Nobama4Me, please let me educate you on the plight of the truly poor. They can NOT afford foods at Valli. They do not buy frozen or prepared foods too expensive. They make a lot of pasta (all varieties) as those meals go a long way with few dollars to spend. Meat usually goes by the wayside as it is expensive. Produce does NOT fill a hungry child’s belly. Since you believe you eat too much, how about you donate those excess dollars you spend to overeat and give healthy foods to a food pantry. Oh by the way, have you ever gotten food from a food pantry—not healthy or nutritious at all but will fill a hungry stomach or two for a few days.
I have seen planty of LINK card users at the grocery store with the check out belt piled high with frozen pizzas, etc. I do donate to pantries. My family has made food for and volunteered to serve at Rockford Rescue Mission.
@Nobama4Me
Using Valli Foods as your source of healthful foods, measure the cost in travel, time, and manpower to shoulder home a week’s groceries to a home west of Kilburn Avenue or south of Cedar street on a bus. Then measure the same to less than full service stores that exist in the destination areas. Does the food still cost the same?

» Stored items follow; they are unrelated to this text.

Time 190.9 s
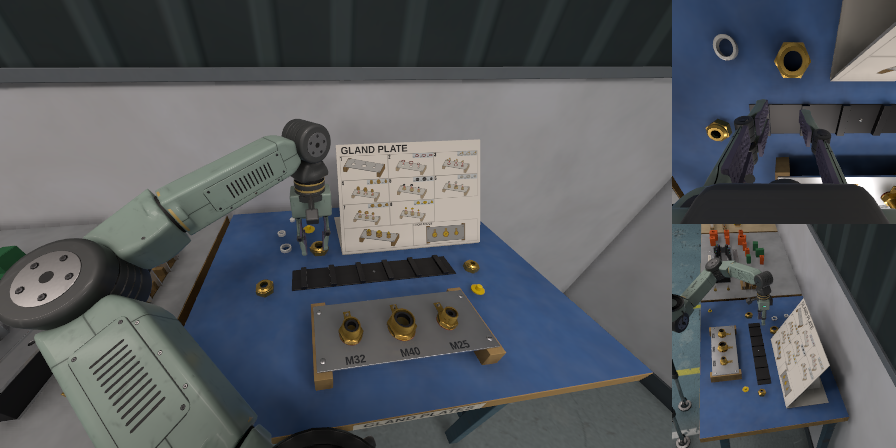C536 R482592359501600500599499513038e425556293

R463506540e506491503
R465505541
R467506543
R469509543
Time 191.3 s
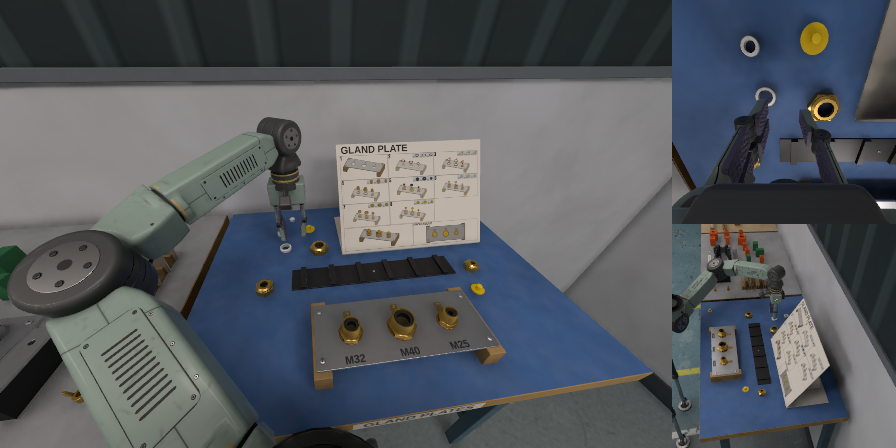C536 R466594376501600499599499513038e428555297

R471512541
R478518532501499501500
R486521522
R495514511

Travel to any of the stores in the target home areas and match the choices you have at Valli.
Just try.
If you cite WALMART at either location near these target areas, I again ask you to actually make the trip.

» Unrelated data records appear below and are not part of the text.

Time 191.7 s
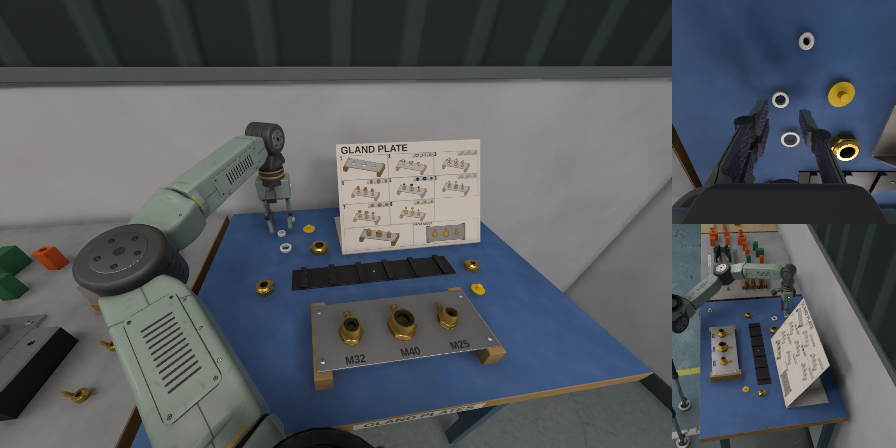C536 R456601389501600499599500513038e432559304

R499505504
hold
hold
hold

Now start in any portion of the “home” area and buy something less than healthful, then compare the same costs in time, travel and manpower.
You can repeat this experiment easily in other depressed areas of Rockford and achieve similar results.
Good food choice outlets are not available in areas of poverty in the same abundance as poor food choices.
If the poor food choices are so easily acquired, which foods do you think will comprise the diets of those with lesser incomes?
I have to say, since I have become unemployed, in January, we’ve had to go to food pantries. Yes, I got emergency services through the LINK program, but have since been denied for reasons not explained to me. That is not my point. This is: we have had to survive on whatever is given to us at the food pantries we visit. No, we’re not big on navy beans, but I still have 7 lbs of them and I’m not going to let them go to waste. I also have literally pounds of rice and spaghetti. Yes, meat has gone by the wayside. I get some, if affordable at the Aldi, because its cheaper there. I’ve never been to Valli Foods, so I really can’t comment about that. I DO know that since I can’t eat any junk food, because I simply cannot afford it, I have lost over 100 lbs. If I had a Link card, I’d probably buy meat, and maybe a frozen pizza or 2, but they would be “treats”. I agree with Sam Clark when he says: “Good food choice outlets are not available in areas of poverty in the same abundance as poor food choices.” They just aren’t as readily available. If I’ve got a choice of taking a bus to the store, or walking to the closest fast food place, of course I’m going to stay close, it just make sense.
..and now we can strongly suspect that junk food and fast food are available to link card users [following the charges for improper use of link cards in the recent westside store closures].
The poor often use a completely different set of trade rules than many of the customers Valli Produce receives. [wink: Many customers of link card misuse are not as poor as some would assume!]